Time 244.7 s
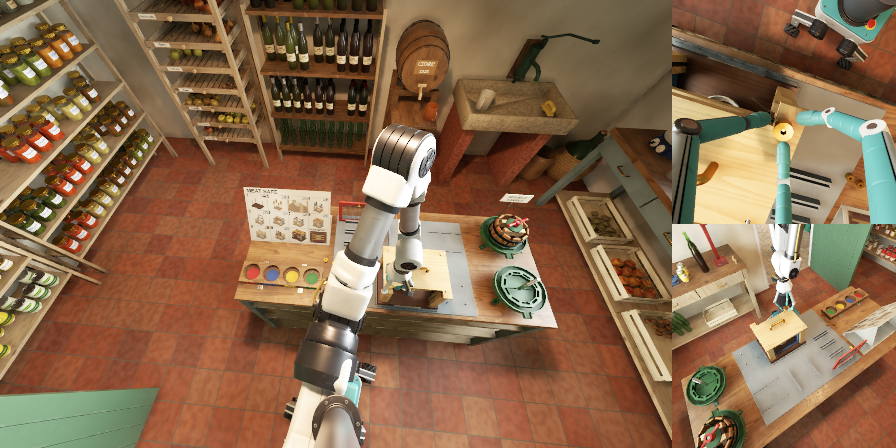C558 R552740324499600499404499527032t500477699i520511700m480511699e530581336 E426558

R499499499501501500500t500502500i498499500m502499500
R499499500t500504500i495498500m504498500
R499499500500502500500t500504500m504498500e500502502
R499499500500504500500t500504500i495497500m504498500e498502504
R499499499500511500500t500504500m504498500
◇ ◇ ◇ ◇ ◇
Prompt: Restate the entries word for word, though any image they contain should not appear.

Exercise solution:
Time 244.7 s
C558 R552740324499600499404499527032t500477699i520511700m480511699e530581336 E426558

R499499499501501500500t500502500i498499500m502499500
R499499500t500504500i495498500m504498500
R499499500500502500500t500504500m504498500e500502502
R499499500500504500500t500504500i495497500m504498500e498502504
R499499499500511500500t500504500m504498500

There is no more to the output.